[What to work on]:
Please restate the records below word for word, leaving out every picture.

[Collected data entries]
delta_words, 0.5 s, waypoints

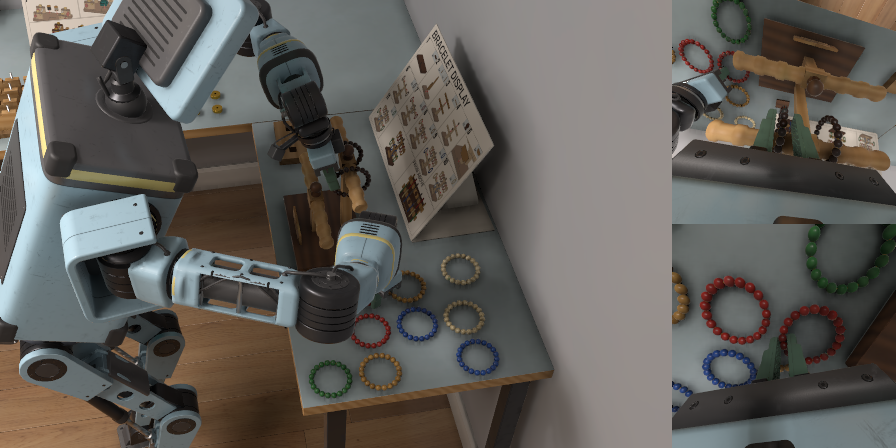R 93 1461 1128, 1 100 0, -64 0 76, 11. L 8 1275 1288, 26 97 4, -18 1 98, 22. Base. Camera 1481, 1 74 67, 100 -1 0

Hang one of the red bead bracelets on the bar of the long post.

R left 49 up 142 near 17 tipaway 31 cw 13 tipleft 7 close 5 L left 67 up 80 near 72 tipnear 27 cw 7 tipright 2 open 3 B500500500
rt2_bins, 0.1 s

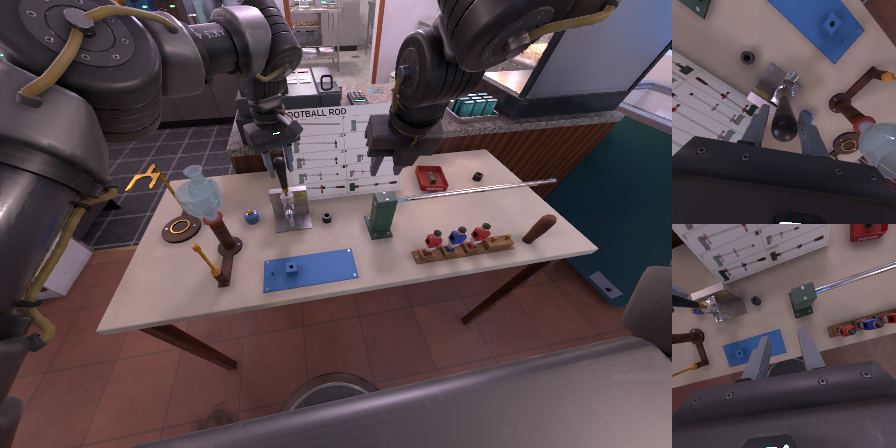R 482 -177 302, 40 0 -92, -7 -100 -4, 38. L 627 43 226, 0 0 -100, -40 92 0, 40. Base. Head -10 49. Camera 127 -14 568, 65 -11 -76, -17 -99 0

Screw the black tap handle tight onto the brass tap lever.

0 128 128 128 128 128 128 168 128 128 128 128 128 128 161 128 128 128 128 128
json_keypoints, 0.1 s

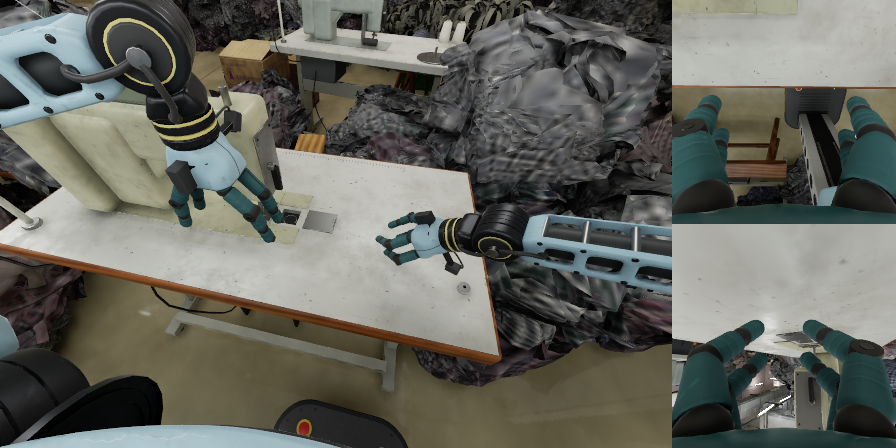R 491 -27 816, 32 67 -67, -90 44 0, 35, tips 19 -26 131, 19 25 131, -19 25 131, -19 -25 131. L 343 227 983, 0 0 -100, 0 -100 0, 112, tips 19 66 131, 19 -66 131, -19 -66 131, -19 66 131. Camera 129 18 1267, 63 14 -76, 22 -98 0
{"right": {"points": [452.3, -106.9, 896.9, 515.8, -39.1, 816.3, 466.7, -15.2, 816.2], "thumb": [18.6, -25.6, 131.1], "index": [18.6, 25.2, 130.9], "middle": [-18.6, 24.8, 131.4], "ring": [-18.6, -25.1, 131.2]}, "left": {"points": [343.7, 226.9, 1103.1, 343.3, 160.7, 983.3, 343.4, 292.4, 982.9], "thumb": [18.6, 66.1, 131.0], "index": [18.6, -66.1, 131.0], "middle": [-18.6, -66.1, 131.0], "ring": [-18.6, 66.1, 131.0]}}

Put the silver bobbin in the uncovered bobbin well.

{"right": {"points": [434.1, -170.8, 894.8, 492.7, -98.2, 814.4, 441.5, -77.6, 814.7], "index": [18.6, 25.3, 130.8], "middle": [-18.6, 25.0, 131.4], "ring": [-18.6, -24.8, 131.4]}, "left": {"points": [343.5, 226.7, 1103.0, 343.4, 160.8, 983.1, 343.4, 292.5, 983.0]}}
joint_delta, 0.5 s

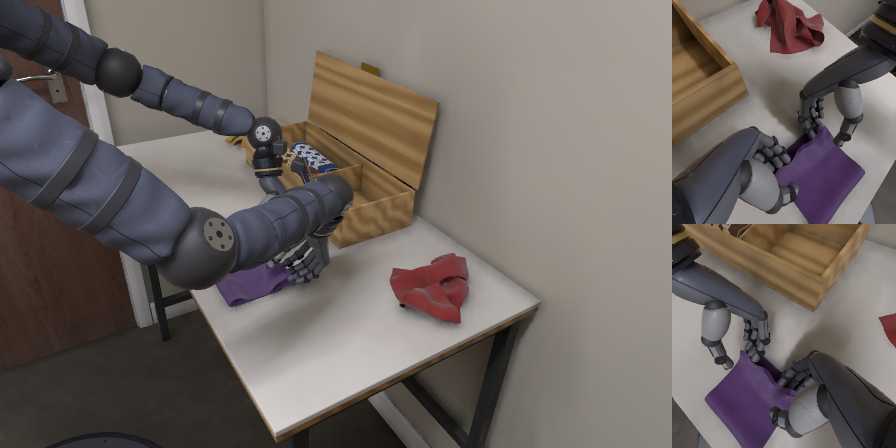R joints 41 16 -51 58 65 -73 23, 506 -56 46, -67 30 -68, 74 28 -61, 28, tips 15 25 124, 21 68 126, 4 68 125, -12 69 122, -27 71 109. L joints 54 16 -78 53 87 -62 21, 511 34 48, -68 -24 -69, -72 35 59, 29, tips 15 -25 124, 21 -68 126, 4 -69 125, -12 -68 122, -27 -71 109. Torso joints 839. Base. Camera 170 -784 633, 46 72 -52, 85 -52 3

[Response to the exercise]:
delta_words, 0.5 s, waypoints

R 93 1461 1128, 1 100 0, -64 0 76, 11. L 8 1275 1288, 26 97 4, -18 1 98, 22. Base. Camera 1481, 1 74 67, 100 -1 0

Hang one of the red bead bracelets on the bar of the long post.

R left 49 up 142 near 17 tipaway 31 cw 13 tipleft 7 close 5 L left 67 up 80 near 72 tipnear 27 cw 7 tipright 2 open 3 B500500500
rt2_bins, 0.1 s

R 482 -177 302, 40 0 -92, -7 -100 -4, 38. L 627 43 226, 0 0 -100, -40 92 0, 40. Base. Head -10 49. Camera 127 -14 568, 65 -11 -76, -17 -99 0

Screw the black tap handle tight onto the brass tap lever.

0 128 128 128 128 128 128 168 128 128 128 128 128 128 161 128 128 128 128 128
json_keypoints, 0.1 s

R 491 -27 816, 32 67 -67, -90 44 0, 35, tips 19 -26 131, 19 25 131, -19 25 131, -19 -25 131. L 343 227 983, 0 0 -100, 0 -100 0, 112, tips 19 66 131, 19 -66 131, -19 -66 131, -19 66 131. Camera 129 18 1267, 63 14 -76, 22 -98 0
{"right": {"points": [452.3, -106.9, 896.9, 515.8, -39.1, 816.3, 466.7, -15.2, 816.2], "thumb": [18.6, -25.6, 131.1], "index": [18.6, 25.2, 130.9], "middle": [-18.6, 24.8, 131.4], "ring": [-18.6, -25.1, 131.2]}, "left": {"points": [343.7, 226.9, 1103.1, 343.3, 160.7, 983.3, 343.4, 292.4, 982.9], "thumb": [18.6, 66.1, 131.0], "index": [18.6, -66.1, 131.0], "middle": [-18.6, -66.1, 131.0], "ring": [-18.6, 66.1, 131.0]}}

Put the silver bobbin in the uncovered bobbin well.

{"right": {"points": [434.1, -170.8, 894.8, 492.7, -98.2, 814.4, 441.5, -77.6, 814.7], "index": [18.6, 25.3, 130.8], "middle": [-18.6, 25.0, 131.4], "ring": [-18.6, -24.8, 131.4]}, "left": {"points": [343.5, 226.7, 1103.0, 343.4, 160.8, 983.1, 343.4, 292.5, 983.0]}}
joint_delta, 0.5 s

R joints 41 16 -51 58 65 -73 23, 506 -56 46, -67 30 -68, 74 28 -61, 28, tips 15 25 124, 21 68 126, 4 68 125, -12 69 122, -27 71 109. L joints 54 16 -78 53 87 -62 21, 511 34 48, -68 -24 -69, -72 35 59, 29, tips 15 -25 124, 21 -68 126, 4 -69 125, -12 -68 122, -27 -71 109. Torso joints 839. Base. Camera 170 -784 633, 46 72 -52, 85 -52 3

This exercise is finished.